Yonatan Cohen:So the first thing that you could call a quantum computer, I would say, was built in, in 99, in 1995. And that was the simplest quantum computer that you can build. It's made of two qubits. where you could actually make an operation between those two qubits, because you can have a single qubit people have before that. But unless you know, you can show that you have two qubits, and you can intend entangle them, meaning you can form an operation that will make them be in a superposition of their combined states that you cannot reach without having them interact with one another, then you don't really have a universal quantum computer. So the first time people built a universal quantum computer was in 1995, with trapped ions. So that that was a major achievement. And since then, things have improved a lot. And we're now at hundreds of qubits.

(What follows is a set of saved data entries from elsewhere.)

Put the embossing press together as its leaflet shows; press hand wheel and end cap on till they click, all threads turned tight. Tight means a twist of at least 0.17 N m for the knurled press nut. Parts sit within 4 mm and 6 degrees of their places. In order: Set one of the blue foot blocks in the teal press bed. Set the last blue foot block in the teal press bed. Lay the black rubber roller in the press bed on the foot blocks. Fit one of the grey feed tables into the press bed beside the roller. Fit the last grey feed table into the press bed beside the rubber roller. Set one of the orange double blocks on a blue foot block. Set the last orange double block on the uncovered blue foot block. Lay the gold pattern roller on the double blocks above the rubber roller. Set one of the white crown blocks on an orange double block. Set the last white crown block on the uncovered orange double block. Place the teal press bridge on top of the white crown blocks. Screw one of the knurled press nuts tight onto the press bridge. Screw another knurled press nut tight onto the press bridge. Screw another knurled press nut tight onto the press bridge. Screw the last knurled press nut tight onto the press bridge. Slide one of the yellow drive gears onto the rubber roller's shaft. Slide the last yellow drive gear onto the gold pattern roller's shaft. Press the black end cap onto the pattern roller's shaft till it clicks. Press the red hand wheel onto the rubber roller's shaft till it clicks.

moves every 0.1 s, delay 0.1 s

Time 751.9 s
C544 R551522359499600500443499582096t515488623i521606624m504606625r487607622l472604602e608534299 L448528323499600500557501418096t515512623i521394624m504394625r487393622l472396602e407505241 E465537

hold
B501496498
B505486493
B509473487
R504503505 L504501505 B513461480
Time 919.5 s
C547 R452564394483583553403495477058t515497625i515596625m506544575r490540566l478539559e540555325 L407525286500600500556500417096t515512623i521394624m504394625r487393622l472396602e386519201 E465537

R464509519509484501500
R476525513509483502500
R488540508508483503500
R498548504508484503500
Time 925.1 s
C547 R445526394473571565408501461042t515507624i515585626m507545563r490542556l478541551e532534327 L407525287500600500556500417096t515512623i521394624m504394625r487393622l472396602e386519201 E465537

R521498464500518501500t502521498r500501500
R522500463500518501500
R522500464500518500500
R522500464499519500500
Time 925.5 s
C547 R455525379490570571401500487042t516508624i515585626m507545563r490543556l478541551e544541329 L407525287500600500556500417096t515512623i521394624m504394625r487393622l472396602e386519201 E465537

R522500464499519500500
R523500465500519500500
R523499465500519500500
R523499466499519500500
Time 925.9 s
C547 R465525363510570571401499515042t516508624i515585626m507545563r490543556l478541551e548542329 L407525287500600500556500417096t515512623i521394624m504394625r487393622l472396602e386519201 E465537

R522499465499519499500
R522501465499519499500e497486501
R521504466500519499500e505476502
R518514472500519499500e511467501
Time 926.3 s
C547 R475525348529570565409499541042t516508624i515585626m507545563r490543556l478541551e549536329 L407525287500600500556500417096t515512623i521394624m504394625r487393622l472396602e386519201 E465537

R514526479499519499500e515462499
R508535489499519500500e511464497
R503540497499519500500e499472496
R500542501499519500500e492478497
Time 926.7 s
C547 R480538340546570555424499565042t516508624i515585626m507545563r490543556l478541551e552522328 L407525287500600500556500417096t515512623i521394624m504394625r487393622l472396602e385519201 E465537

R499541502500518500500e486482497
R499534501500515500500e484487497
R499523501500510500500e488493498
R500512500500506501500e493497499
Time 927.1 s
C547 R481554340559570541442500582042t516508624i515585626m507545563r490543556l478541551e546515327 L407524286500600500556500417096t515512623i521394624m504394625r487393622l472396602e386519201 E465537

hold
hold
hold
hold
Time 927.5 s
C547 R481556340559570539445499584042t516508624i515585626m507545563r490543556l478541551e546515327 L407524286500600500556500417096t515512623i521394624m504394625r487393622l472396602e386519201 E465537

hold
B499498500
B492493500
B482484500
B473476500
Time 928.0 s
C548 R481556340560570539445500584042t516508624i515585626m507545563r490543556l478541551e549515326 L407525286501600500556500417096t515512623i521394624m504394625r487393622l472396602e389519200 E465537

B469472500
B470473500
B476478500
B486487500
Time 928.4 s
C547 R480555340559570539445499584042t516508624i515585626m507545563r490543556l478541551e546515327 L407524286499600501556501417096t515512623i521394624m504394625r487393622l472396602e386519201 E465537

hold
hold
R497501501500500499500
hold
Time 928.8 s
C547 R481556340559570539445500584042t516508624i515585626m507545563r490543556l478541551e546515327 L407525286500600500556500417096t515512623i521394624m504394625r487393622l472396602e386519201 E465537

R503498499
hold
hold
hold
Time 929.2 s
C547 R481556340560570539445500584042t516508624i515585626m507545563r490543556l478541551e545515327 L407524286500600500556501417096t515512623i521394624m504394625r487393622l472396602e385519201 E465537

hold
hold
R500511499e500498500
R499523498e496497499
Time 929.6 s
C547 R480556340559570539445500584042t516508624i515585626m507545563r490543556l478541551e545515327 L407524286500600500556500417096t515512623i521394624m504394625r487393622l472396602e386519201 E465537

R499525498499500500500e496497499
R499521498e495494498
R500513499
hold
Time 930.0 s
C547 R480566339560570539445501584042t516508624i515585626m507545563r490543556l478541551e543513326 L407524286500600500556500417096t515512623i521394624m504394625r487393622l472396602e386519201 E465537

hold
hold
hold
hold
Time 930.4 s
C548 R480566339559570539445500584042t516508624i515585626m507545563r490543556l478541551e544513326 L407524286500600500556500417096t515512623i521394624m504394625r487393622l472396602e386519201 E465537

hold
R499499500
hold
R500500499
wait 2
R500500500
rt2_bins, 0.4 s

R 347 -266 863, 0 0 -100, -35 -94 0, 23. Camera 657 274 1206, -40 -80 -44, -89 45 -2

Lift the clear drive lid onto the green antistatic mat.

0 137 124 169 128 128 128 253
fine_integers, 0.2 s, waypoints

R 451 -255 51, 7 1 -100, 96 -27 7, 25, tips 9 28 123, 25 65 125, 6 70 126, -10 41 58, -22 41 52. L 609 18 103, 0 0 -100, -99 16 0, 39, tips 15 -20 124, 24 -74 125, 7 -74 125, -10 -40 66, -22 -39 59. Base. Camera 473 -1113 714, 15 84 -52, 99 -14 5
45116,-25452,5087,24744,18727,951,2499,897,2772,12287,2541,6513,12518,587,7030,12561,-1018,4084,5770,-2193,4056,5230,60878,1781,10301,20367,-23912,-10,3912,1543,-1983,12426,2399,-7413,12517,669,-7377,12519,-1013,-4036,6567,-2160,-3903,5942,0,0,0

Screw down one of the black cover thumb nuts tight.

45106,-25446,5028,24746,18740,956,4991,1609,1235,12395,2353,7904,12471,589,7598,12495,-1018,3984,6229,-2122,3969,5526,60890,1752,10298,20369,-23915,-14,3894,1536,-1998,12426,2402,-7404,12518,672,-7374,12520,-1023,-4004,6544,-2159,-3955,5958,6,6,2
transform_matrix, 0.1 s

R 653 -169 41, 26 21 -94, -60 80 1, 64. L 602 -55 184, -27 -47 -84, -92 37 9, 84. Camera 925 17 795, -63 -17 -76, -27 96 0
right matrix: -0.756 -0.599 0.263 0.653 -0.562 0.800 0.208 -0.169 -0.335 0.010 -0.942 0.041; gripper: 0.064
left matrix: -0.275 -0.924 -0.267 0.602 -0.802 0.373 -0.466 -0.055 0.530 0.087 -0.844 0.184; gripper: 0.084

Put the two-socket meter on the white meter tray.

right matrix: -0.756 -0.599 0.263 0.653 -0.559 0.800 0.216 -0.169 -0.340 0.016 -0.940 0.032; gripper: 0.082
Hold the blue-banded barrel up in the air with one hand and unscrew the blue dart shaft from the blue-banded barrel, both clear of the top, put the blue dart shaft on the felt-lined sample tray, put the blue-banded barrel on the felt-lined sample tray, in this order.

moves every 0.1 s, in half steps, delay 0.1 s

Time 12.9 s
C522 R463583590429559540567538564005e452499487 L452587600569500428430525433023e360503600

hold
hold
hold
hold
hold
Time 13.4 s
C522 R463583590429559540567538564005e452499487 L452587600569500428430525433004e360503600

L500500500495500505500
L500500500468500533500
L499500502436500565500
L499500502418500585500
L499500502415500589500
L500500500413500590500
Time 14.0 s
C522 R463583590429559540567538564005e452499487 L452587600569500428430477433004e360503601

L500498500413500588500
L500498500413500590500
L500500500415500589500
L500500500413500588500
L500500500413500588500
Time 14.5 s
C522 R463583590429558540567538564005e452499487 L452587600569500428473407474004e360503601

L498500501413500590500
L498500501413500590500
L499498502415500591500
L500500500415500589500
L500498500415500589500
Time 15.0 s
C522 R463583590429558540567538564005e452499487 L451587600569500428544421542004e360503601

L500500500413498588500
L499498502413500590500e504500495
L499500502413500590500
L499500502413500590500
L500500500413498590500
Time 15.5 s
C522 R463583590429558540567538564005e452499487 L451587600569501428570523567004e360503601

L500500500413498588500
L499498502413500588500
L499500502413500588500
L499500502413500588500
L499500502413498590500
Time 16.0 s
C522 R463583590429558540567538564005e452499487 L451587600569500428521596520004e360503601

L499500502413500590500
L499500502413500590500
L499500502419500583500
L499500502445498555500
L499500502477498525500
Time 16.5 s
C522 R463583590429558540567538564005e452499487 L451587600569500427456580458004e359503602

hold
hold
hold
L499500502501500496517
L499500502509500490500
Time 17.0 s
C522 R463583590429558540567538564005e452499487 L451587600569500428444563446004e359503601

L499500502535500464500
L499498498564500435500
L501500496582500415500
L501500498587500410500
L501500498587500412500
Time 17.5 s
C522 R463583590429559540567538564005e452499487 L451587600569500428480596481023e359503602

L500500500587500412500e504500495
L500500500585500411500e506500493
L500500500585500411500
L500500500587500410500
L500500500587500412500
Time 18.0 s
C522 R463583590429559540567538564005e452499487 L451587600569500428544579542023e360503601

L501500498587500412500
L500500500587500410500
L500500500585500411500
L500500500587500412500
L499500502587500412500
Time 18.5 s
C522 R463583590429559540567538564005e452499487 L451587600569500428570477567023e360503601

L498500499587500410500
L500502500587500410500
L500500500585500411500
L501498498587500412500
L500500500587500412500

Aaron Moncur:So well, what what does a quantum computer look like? I mean, is it completely different than, you know, the typical PC that we use? Now? What what are some of the core components inside a quantum computer?
Yonatan Cohen:Yeah, so they look very different today. Maybe it will change one day, but right now, they're to begin with, they're very large, they're very still kind of, you know, kind of look looking like almost like computers used to look when, you know, 60 years ago, okay, or Yeah. So it looks like a lab, because it's, it's still, it's still in the lab, in some sense. So, there are many different ways to implement qubits. So depending on how you implement your qubits or quantum computer is going to look very different if you're, if you're implementing your qubits using superconducting qubits, and this is what most of the big companies like IBM, Google, AWS are doing, then the the the qubits sit on a chip. So in this sense, it looks similar to a regular chip. But this chip needs to be cooled down to extremely low temperatures. So what you typically see if you don't open Google, if you Google, a quantum computer, you typically see a refrigerator. Inside of a refrigerator, it's a very cool refrigerator, it looks very neat, it looks like a like a chandelier or something. If you Google it, you'll see it but and that's actually the cooling system to cool down those chips to temperatures that are close to absolute zero, so that that ship actually behaves in a quantum manner. When we do that, that's one way that the quantum computer looks like. The other way, if you if you make your qubits from ions or atoms, then typically you will have a vacuum chamber in which you have the ions or atoms trapped in it and sort of trapped in a vacuum with lasers. And around that vacuum chamber, you'll have tons of lasers and mirrors and all kinds of optical equipment that is used to send the laser beams to the the ions or atoms to control them to perform the operations on them. So so these are okay, these are kind of the two main examples for how a quantum computer would look like either it's a fridge, or it's a vacuum chamber, surrounded by mirrors and optical components.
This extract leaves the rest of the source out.